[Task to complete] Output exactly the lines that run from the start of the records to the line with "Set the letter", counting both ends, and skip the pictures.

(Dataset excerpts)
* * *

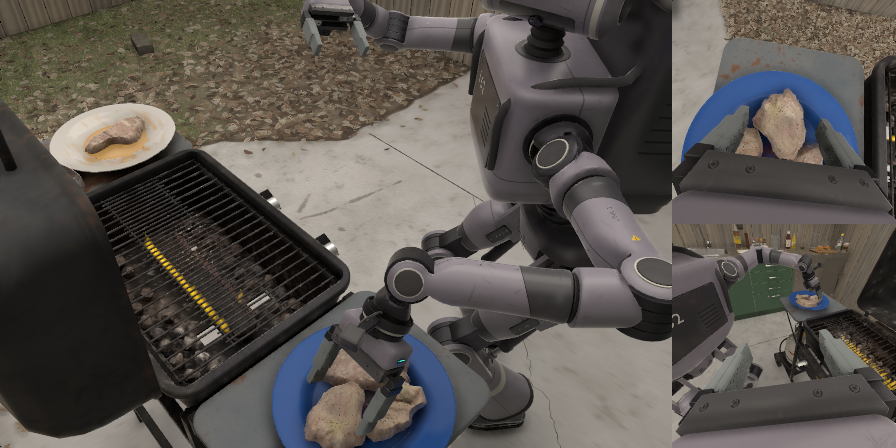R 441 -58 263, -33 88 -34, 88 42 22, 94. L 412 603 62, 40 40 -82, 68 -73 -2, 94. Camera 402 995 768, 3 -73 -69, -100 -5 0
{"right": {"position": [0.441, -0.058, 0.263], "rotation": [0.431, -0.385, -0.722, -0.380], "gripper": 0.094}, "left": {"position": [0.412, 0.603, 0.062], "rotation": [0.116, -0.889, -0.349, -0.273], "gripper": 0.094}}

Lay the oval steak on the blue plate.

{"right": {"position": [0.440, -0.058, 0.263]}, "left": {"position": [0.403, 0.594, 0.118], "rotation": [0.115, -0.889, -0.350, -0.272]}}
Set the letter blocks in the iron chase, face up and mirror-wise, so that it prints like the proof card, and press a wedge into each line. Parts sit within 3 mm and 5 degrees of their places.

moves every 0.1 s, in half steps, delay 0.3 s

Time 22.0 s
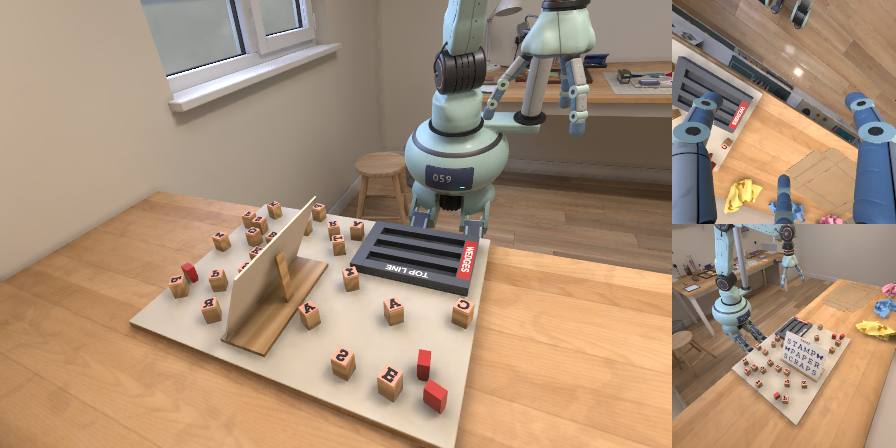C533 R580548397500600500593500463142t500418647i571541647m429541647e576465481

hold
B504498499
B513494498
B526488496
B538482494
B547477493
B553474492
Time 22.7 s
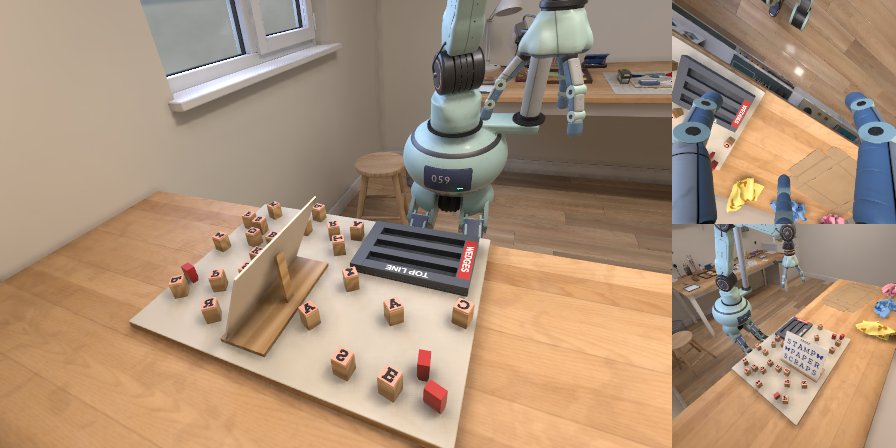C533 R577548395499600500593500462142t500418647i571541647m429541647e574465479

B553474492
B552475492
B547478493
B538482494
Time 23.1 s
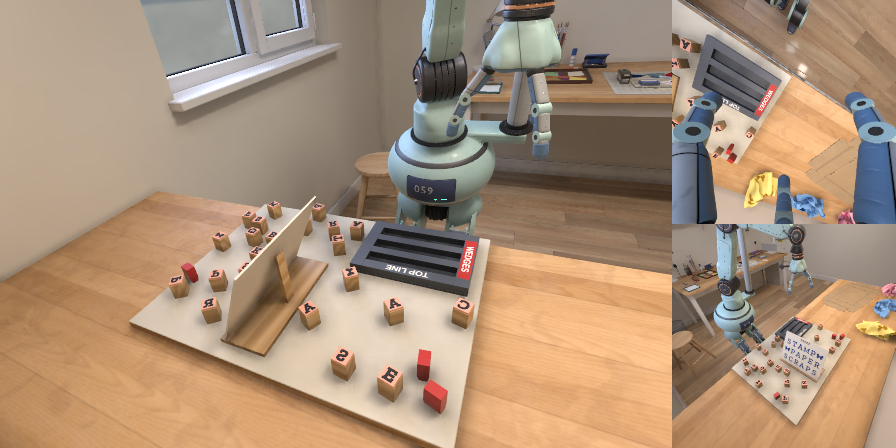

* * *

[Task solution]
R 441 -58 263, -33 88 -34, 88 42 22, 94. L 412 603 62, 40 40 -82, 68 -73 -2, 94. Camera 402 995 768, 3 -73 -69, -100 -5 0
{"right": {"position": [0.441, -0.058, 0.263], "rotation": [0.431, -0.385, -0.722, -0.380], "gripper": 0.094}, "left": {"position": [0.412, 0.603, 0.062], "rotation": [0.116, -0.889, -0.349, -0.273], "gripper": 0.094}}

Lay the oval steak on the blue plate.

{"right": {"position": [0.440, -0.058, 0.263]}, "left": {"position": [0.403, 0.594, 0.118], "rotation": [0.115, -0.889, -0.350, -0.272]}}
Set the letter blocks in the iron chase, face up and mirror-wise, so that it prints like the proof card, and press a wedge into each line. Parts sit within 3 mm and 5 degrees of their places.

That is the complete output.